Granica z Białorusią. Tak działa zawieszenie prawa do azylu
W czwartek, w pierwszym dniu obowiązywania przepisów o zawieszeniu prawa do składania wniosków o azyl, Straż Graniczna nie miała okazji zastosowania nowego prawa. Na granicy z Białorusią migranci nie próbowali złożyć nowych wniosków. Poprzedniej doby odnotowano 180 prób nielegalnego przekroczenia granicy - podała SG.
- Sądzę, że dopiero za kilka dni będzie można dokonać pierwszych podsumowań, jak to wpływa na sytuację - przekazuje WP kpt. SG Dariusz Sienicki, rzecznik prasowy Nadbużańskiego Oddziału Straży Granicznej. Strażnicy obsługują polsko-białoruskie przejście w Terespolu. W tym roku migranci złożyli u nich 270 wniosków o udzielenie międzynarodowej ochrony (co potocznie nazywane jest azylem).
W podobnym tonie wypowiada się mjr Katarzyna Zdanowicz z Podlaskiego Oddziału Straży Granicznej. Przekazuje WP, iż oddział przyjął w tym roku wnioski o udzielenie ochrony międzynarodowej obejmujące 193 osoby (główne narodowości to: Etiopia, Somalia, Irak). W ubiegłym roku na terenie działania POSG 2873 cudzoziemców złożyło wnioski o azyl.
To finały interwencji po nielegalnych przekroczeniach bariery. Zgodnie z procedurą migranci są wówczas przyjmowani do otwartych lub zamkniętych ośrodków dla cudzoziemców w Polsce. Tam czekają kilka miesięcy na decyzję Urzędu do Spraw Cudzoziemców.
Służby i urzędnicy uważają, że polski system ochrony azylowej podlegał nadużyciom. W zeszłym roku ponad 3 tys. "azylantów" uciekło z Polski na Zachód, i to zanim wydano dla nich decyzje.

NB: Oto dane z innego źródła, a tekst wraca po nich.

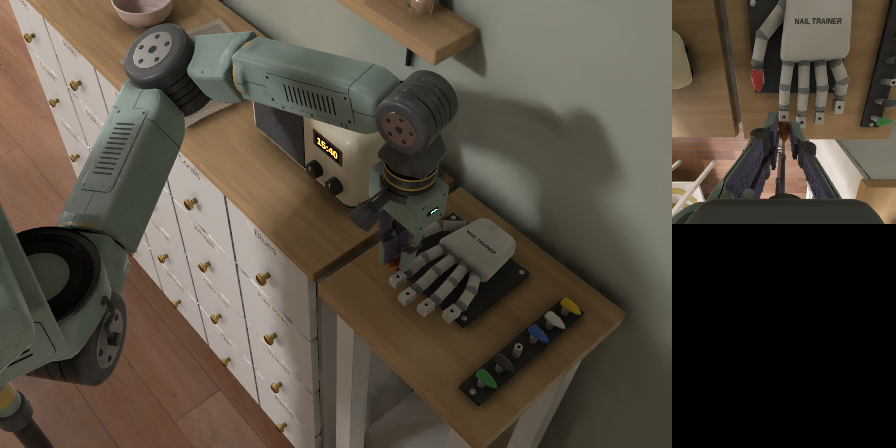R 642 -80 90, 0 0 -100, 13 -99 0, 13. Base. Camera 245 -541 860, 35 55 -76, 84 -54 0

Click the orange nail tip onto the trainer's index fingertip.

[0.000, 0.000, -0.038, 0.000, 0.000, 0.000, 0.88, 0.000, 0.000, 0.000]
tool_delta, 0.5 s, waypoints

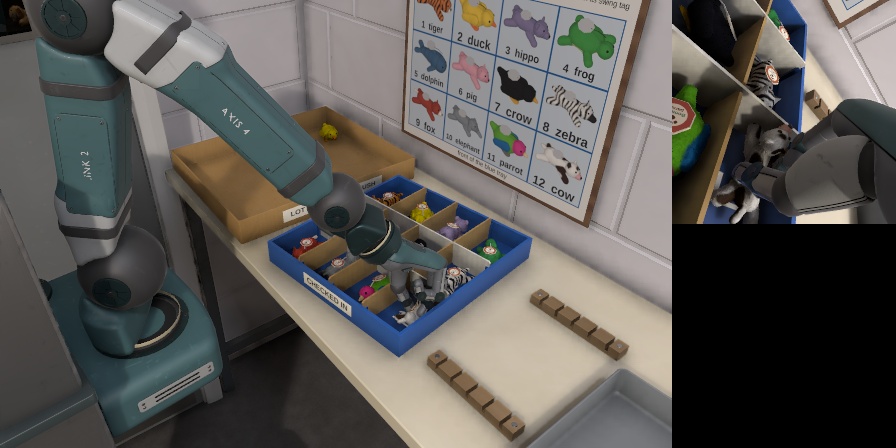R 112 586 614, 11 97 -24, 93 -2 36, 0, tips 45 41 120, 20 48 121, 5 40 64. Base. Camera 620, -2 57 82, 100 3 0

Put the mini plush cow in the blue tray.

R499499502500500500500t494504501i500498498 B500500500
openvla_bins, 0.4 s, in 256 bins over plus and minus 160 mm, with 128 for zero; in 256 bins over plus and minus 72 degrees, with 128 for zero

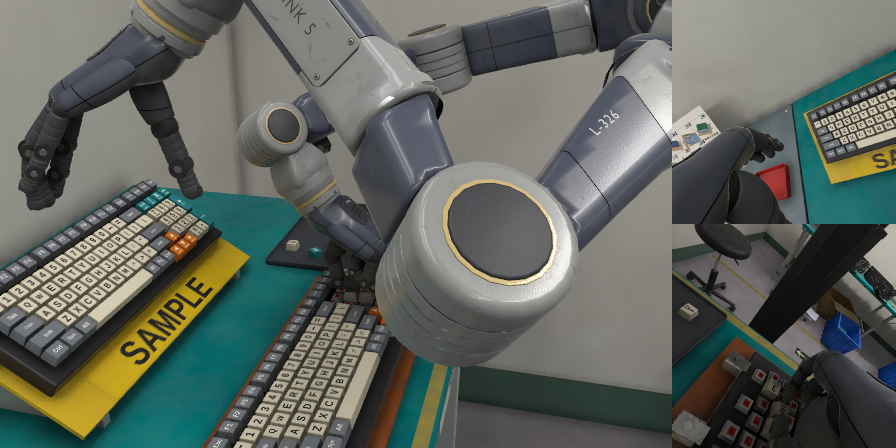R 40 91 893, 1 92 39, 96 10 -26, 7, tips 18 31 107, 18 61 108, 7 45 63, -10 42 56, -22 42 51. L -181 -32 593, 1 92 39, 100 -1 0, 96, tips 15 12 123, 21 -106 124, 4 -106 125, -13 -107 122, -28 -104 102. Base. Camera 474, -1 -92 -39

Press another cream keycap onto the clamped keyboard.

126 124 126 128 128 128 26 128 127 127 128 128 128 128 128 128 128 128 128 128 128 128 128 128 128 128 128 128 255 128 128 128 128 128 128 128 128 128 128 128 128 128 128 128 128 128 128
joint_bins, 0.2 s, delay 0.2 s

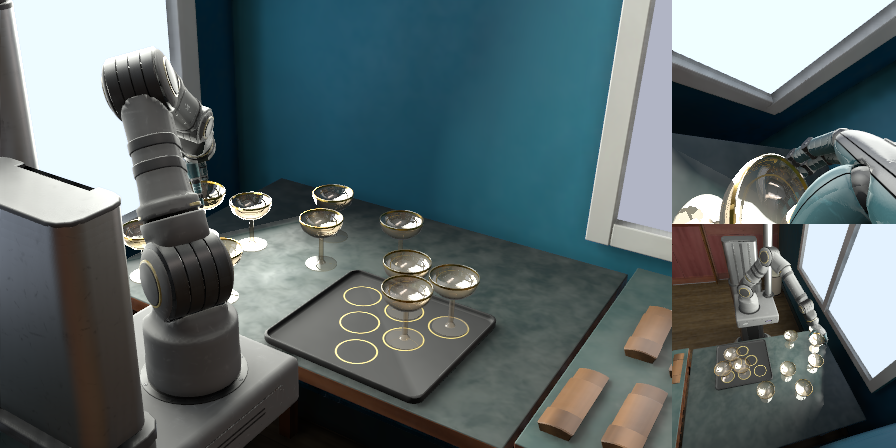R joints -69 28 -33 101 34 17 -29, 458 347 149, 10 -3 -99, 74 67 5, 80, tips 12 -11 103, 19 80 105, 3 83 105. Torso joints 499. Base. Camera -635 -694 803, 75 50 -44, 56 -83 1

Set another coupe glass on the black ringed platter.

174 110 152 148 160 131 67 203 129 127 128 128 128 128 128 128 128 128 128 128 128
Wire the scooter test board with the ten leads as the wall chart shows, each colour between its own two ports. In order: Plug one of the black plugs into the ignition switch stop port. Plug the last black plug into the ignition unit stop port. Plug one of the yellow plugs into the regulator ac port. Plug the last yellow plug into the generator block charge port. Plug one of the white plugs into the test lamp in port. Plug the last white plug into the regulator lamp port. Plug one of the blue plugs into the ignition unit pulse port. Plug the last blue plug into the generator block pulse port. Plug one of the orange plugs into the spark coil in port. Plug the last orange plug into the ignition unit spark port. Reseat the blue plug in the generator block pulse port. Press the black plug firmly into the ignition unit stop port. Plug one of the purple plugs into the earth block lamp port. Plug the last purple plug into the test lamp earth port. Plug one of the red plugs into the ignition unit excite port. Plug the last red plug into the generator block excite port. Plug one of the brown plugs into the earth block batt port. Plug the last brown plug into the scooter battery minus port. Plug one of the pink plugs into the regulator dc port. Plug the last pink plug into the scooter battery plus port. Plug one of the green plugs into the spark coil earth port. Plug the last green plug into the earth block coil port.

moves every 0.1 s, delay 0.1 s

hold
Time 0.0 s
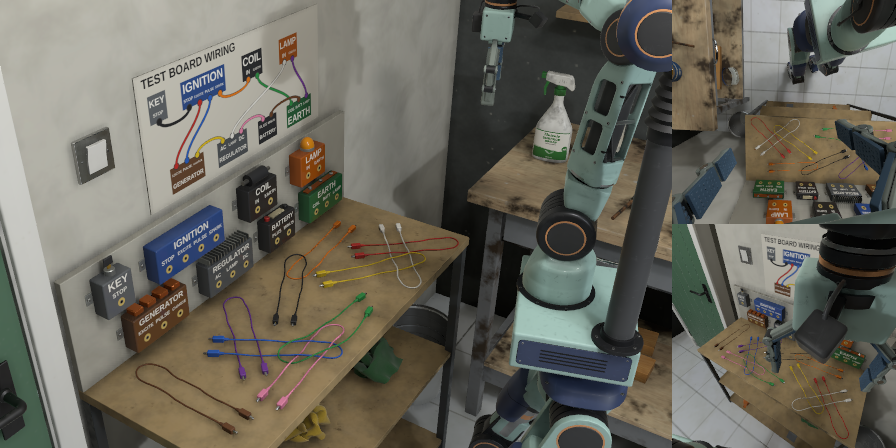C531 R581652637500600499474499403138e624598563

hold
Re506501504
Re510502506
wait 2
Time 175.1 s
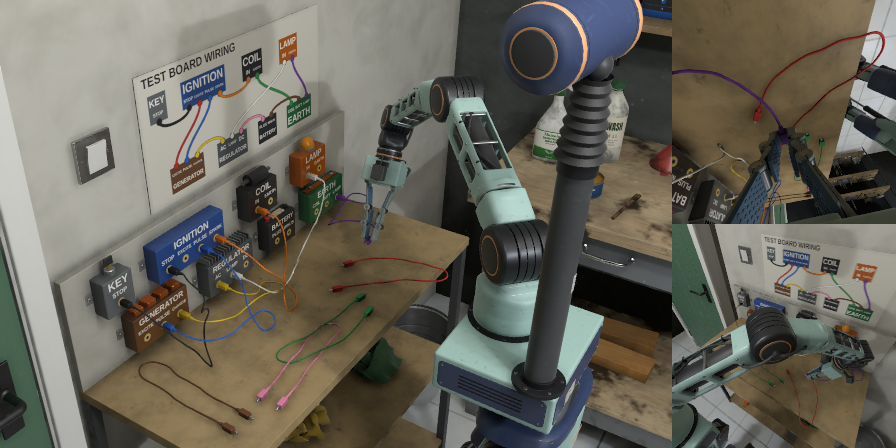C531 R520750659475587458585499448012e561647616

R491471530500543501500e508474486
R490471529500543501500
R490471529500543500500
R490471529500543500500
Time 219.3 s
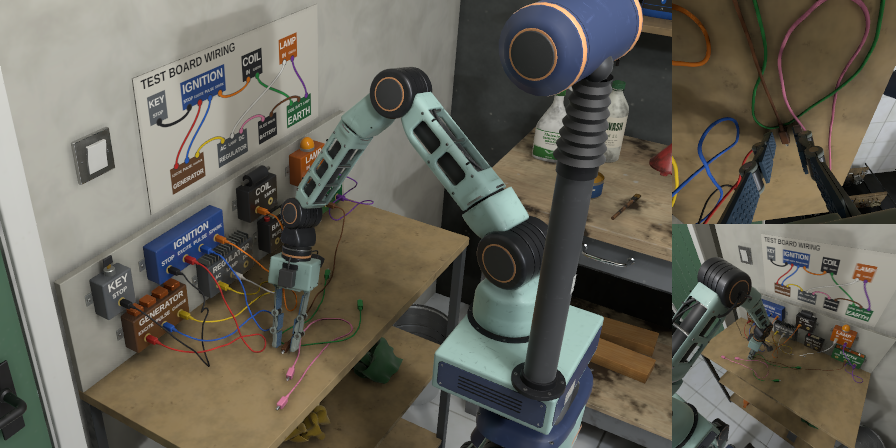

Zawieszenie jest konieczne ze względu na utrzymującą się trudną sytuację na granicy polsko-białoruskiej i podejmowane próby nielegalnego przekraczania polskiej granicy, często przez agresywne grupy cudzoziemców. Zawieszenie uzupełnia dotychczas podejmowane, kompleksowe działania mające na celu ochronę polskiej granicy, mieszkańców Polski oraz innych państw członkowskich UE
Dalsza część artykułu pod materiałem wideo
Gorąco na granicy z Białorusią. Migranci nie mieli szans
Decyzję o wejściu w życie nowego prawa oprotestowały organizacje aktywistów działających na granicy polsko-białoruskiej.
"Osoby, które wyraźnie deklarowały chęć ubiegania się o ochronę międzynarodową, często były 'odstawiane do linii granicy' wbrew prawu. Teraz możemy spodziewać się jeszcze większej liczby pushbacków, eskalacji przemocy na granicy i wzrostu działalności przemytniczej - bo dla wielu ludzi będzie to jedyna dostępna droga do bezpiecznego miejsca" - komentuje we wpisie na Facebooku Podlaskie Ochotnicze Pogotowie Humanitarne.
I jednocześnie informuje o ostatnich działaniach, gdzie mężczyzna z Sudanu oraz trzech obywateli Erytrei i Etiopii złożyło wnioski o azyl w Polsce.
Czy to zatrzyma migrację szlakiem białoruskim?
Prof. Daniel Boćkowski, historyk i specjalista ds. bezpieczeństwa międzynarodowego na Uniwersytecie w Białymstoku, sugeruje, że zawieszenie możliwości składania wniosków o azyl na granicy ma być ciosem w przemytników i ich narrację.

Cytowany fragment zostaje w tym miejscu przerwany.